On Tuesday, 13 July 2021 at 01:03:11 UTC, someone wrote:

>

Being local to ... ain't imply visibility too regardless scope not being a visibility attribute ? I mean, scope is restricting the variable to be leaked outside the function/whatever and to me it seems like restricted to be seen from the outside. Please note that I am not making an argument against the implementation, I am just trying to understand why it is not being classified as another visibility attribute given that more-or-less has the same concept as a local variable like in other languages.

>

OK. Specifically to integers nothing then. But, what about strings and whatever else ? I put them more-or-less as a general rule or so was the idea when I replaced the in's in the parameters app-wide.

Hopefully, my post above will shed some light on this.

July 13, 2021

On Tuesday, 13 July 2021 at 02:22:46 UTC, Mike Parker wrote:

>

On Tuesday, 13 July 2021 at 01:03:11 UTC, someone wrote:

>

Being local to ... ain't imply visibility too regardless scope not being a visibility attribute ? I mean, scope is restricting the variable to be leaked outside the function/whatever and to me it seems like restricted to be seen from the outside.

And I meant to add... local variables are by default visible only inside the scope in which they are declared and, by extension, any inner scopes within that scope, and can never be visible outside.

{
    // Scope A
    // x can never be visible here
    {
        // Scope B
        int x;
        {
            // Scope C
            // x is visible here
        }
    }
}

The only possible use for your concept of scope applying to visibility would be to prevent x from being visible in in Scope C. But since we already have the private attribute, it would make more sense to use that instead, e.g., private int x would not be visible in scope C.

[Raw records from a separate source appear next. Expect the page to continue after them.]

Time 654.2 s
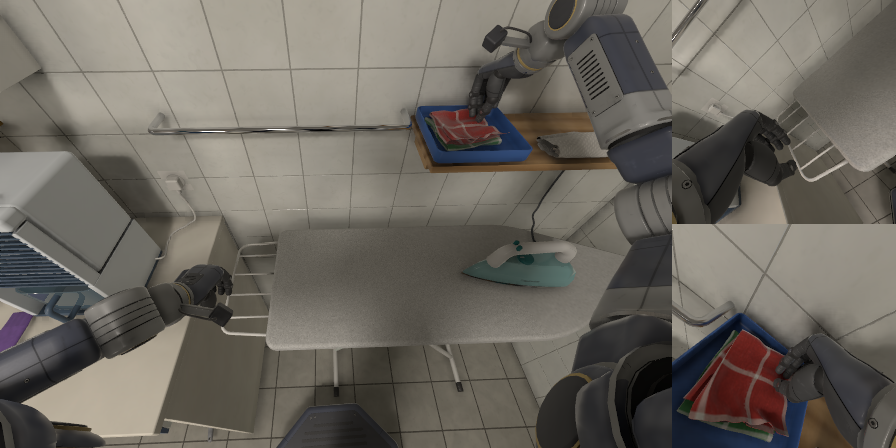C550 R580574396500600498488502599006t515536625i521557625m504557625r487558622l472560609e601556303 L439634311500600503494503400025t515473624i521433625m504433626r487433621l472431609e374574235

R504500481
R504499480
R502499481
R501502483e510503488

I don't know of any language that has that kind of feature, or if it would even be useful. But at any rate, there's no need for a visibility attribute to prevent outer scopes from seeing a local variable, as that's already impossible.

July 13, 2021

On Tuesday, 13 July 2021 at 02:22:46 UTC, Mike Parker wrote:

>

Hopefully, my post above will shed some light on this.

Yes Mike, a lot.

Your previous example was crystal-clear -it makes a lot of sense for some class usage scenarios I am thinking of but not for what I did with my example.

Now I understand a couple of things more clearly. I was using scope thinking it was something else -now glancing at my code using scope like the way I did is ... pointless; period. I am getting rid of all those statements.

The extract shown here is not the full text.